If a shop ‘pops up’ then one imagines it will pop down again pretty soon - after Christmas, say, which is the peak period for such temporary stores. But in the case of the new Boxpark in London’s uber-trendy Shoreditch – described as ‘the world’s first pop-up mall’, it’s there for five years. Assuming enough people go there to buy stuff.

It’s a two-storey assemblage of modified black-painted shipping containers – each container a little shop or cafe. Architects are Waugh Thistleton, the client is entrepreneurial retailer and brandsmith Roger Wade, the land is owned by developers Hammerson and Ballymore. It lies alongside the raised viaduct and Shoreditch High Street station of the new Overground line, which smashed through what was previously the derelict Shoreditch goods yard, leaving tracts of developable land. Directly opposite is the creative-industries hub of Derwent London’s Tea Building, part of which is the Shoreditch House club and hotel. The clothes and the haircuts round here tell you that this is Trend Central. So do the brands represented – allegedly indie, but with some very mainstream names included such as Nike and Diesel. 

At ground level the containers are set end-on to the street, making a sequence of small shop fronts, each with a pair of metal-framed glass doors. On the timber deck above, given over to food outlets, they run the other way, parallel with the street, in clusters: apart from an alley running down the middle, the open space is given over to built-in wooden tables and benches. These are elevated food courts - though on the cold, windy Monday I visited, it was deserted and the cafe owners were looking a bit desperate. 

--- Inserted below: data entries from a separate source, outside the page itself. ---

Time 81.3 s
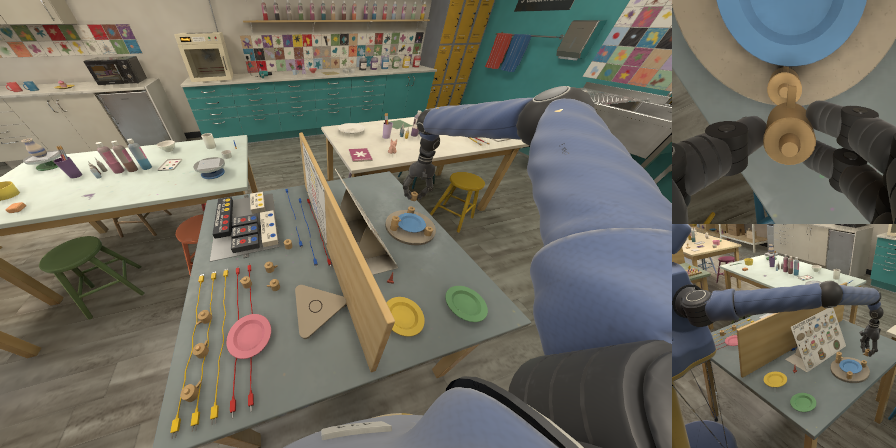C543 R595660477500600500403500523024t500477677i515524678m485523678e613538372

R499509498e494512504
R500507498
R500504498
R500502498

Given its five-year licence, all the usual building requirements had to be met, such as disabled access to the upper deck: a small bolt-on lift at the back does the trick. Fit-out was done by the individual retailers who also had to insulate them to the relevant standards. (Sprayfoam was one option used). There are main drains and toilets. There is neat LED lighting, plus discreet security cameras and a patrolling guard. But its temporary nature is certainly given away when you get round the back and look at the mess of storage containers, aircon units and Heath Robinson ductwork.

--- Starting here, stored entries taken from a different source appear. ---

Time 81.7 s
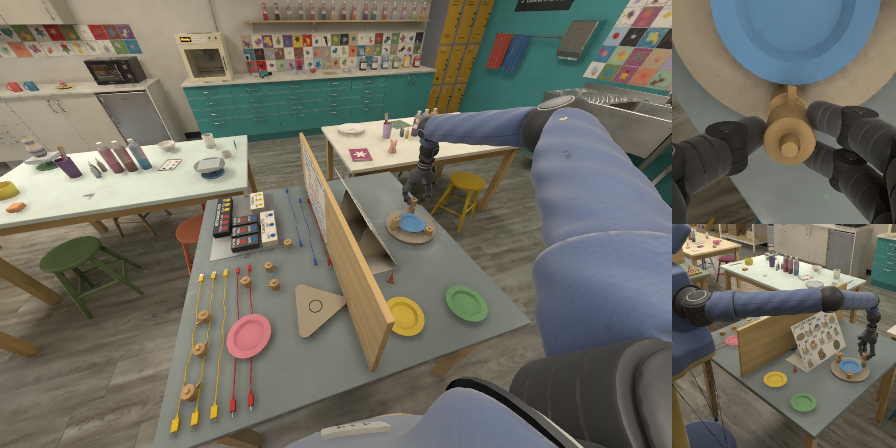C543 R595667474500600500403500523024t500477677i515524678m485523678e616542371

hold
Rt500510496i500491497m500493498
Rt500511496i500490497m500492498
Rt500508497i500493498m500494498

It’s ingenious, and being a long strip building it gives back the lost edge of the street at this point. But it can’t get away from the essential problem: the chosen module is a shipping container, and the proportions of these always feel wrong to me. Too narrow, too low, and in this configuration too deep and dark. But full marks for finding a use for an otherwise empty site: as we head back into recession we shall need more ideas like this. 

I await with interest (funding permitting) the next short-life building to arrive nearby: Ellis-Miller Architects’ “Hackney House” media and business centre for the Olympics. It will use the railway viaduct as its roof, and NOT deploy shipping containers.